After my dad died, my stepmom gave my sister and me a few of his old things. She gave me a puffy denim jacket that had been around forever. It is straight out of the early 90s and I can still picture him wearing it. The sleeves are fraying but it’s still in my front closet. I still wear it when I’m slipping out quickly or going into the garage. It’s falling apart and like the Cowboys t-shirt it’s only a matter of time before it crumbles completely. But it was my dad’s and now it’s mine and because of that it is the most valuable jacket I own.

These are the three things of my dad’s that I have. A t-shirt, a hammer, and a jacket.

I try not to use the jacket and the t-shirt too much, because I know they have a limited lifespan and we’ve already gone way past it. The hammer, though…I use it. I keep it with my tools.

 (YES I have tools…I may be able to count on my fingers how many tools I have, but I do have some.)

It’s a very distinguishable hammer. It looks like it’s as old as I am, and it probably is. It has a wooden handle with some kind of gloss over it. It fits in very nicely with the 90s jacket and t-shirt. It’s definitely a time-stamped theme.

When I need to hang a picture, I use my dad’s hammer. Or…at least I did use my dad’s hammer.

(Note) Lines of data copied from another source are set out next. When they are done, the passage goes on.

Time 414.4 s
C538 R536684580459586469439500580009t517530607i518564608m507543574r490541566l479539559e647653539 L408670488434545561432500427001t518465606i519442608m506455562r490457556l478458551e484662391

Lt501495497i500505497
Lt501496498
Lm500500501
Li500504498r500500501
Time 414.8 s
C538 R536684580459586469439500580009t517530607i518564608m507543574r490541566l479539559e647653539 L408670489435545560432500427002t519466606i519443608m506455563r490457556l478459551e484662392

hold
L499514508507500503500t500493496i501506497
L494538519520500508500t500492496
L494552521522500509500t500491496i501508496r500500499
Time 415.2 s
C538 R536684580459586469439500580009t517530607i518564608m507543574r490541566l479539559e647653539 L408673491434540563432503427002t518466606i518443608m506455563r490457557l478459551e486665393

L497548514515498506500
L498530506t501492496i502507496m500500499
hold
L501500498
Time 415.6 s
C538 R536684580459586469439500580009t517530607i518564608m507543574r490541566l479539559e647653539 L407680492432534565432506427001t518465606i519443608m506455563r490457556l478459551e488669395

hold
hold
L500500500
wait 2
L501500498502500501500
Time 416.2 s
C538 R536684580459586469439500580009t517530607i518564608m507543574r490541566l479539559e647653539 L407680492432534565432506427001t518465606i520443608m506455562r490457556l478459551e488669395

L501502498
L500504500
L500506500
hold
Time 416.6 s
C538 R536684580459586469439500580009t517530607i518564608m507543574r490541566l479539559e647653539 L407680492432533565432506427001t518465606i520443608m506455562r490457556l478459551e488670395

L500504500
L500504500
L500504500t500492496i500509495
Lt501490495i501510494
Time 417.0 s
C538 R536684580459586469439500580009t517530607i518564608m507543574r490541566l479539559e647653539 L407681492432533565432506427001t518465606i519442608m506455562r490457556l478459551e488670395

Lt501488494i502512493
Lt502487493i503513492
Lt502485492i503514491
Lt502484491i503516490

You lived here just over a year. It isn’t like you were here for 30 years and you can’t remember what was yours and what was mine, or what we bought together. You were here for a year. You know what’s yours and what isn’t. You know that this hammer, which clearly came from a different century, isn’t yours. What’s worse is that you know how much that stupid hammer means to me. You know about the hammer, and the jacket, and the t-shirt. And you know that that’s all I have left. And you took the hammer.

I know you took a lot of things that didn’t belong to you. You took my safe, even though you didn’t know the combination. You took another little lockbox of mine…do you at least have the keys for that one? You took my measuring tape, my favourite pipe, spray paint, Izzy’s tablet. My set of darts. That pretty little box my sister gave me for my birthday a few years ago. My heating pad. My snow shovel. The cat food lid, even. I mean, you even took the dog I paid for and didn’t let me or the girls say goodbye to him.

I’m not surprised at this point. I am realizing more and more every day that the person I miss isn’t you. I miss the person who liked doing online school with my girls. I miss the person who would send me funny updates throughout the day of things the kids said or did. I miss the person who took them into the garage to make structures with spare wood. I miss the person who took them to the park or tobogganing. I miss the person who made them breakfast so I could get ready in the mornings. I miss the person who would laugh with me for hours. I miss the person who would talk to me about their life, who would share things with me.

I’m realizing that I didn’t know that person for very long. Most of our relationship I spent trying to find that person again. But I’m not your therapist, and I’m not your mother, and you aren’t the person I thought you were. Anyone can wear a mask for a couple of months.

But I would really like my hammer back.